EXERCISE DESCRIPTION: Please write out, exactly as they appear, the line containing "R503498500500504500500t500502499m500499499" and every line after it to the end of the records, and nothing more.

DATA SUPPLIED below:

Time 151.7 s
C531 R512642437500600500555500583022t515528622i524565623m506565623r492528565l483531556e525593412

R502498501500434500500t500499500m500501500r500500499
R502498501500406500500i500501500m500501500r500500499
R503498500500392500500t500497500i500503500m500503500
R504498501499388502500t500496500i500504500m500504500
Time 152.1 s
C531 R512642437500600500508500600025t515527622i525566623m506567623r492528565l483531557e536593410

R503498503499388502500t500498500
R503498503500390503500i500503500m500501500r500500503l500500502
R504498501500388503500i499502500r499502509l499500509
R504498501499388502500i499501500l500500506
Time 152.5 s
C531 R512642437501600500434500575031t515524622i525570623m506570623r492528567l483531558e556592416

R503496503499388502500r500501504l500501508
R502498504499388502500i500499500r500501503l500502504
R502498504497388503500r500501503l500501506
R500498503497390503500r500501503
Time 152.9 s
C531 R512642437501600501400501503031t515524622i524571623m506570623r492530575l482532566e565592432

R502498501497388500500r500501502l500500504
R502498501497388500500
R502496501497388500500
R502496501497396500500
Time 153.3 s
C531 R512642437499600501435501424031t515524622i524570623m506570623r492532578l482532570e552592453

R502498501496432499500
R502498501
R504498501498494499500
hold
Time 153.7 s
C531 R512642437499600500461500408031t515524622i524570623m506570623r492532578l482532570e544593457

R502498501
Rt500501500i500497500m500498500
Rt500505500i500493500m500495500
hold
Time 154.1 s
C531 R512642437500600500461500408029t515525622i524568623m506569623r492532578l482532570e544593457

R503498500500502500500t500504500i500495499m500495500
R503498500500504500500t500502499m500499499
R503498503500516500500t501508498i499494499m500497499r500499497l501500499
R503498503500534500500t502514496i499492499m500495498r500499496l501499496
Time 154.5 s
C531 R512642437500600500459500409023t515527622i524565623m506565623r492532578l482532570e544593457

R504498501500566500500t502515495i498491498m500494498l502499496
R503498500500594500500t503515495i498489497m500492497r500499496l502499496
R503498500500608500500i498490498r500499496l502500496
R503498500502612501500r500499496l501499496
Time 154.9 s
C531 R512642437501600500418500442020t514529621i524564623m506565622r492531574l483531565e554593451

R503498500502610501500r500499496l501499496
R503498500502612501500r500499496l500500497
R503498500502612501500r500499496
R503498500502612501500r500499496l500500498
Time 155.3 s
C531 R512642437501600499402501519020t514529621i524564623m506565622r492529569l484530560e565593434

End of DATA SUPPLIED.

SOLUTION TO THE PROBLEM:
R503498500500504500500t500502499m500499499
R503498503500516500500t501508498i499494499m500497499r500499497l501500499
R503498503500534500500t502514496i499492499m500495498r500499496l501499496
Time 154.5 s
C531 R512642437500600500459500409023t515527622i524565623m506565623r492532578l482532570e544593457

R504498501500566500500t502515495i498491498m500494498l502499496
R503498500500594500500t503515495i498489497m500492497r500499496l502499496
R503498500500608500500i498490498r500499496l502500496
R503498500502612501500r500499496l501499496
Time 154.9 s
C531 R512642437501600500418500442020t514529621i524564623m506565622r492531574l483531565e554593451

R503498500502610501500r500499496l501499496
R503498500502612501500r500499496l500500497
R503498500502612501500r500499496
R503498500502612501500r500499496l500500498
Time 155.3 s
C531 R512642437501600499402501519020t514529621i524564623m506565622r492529569l484530560e565593434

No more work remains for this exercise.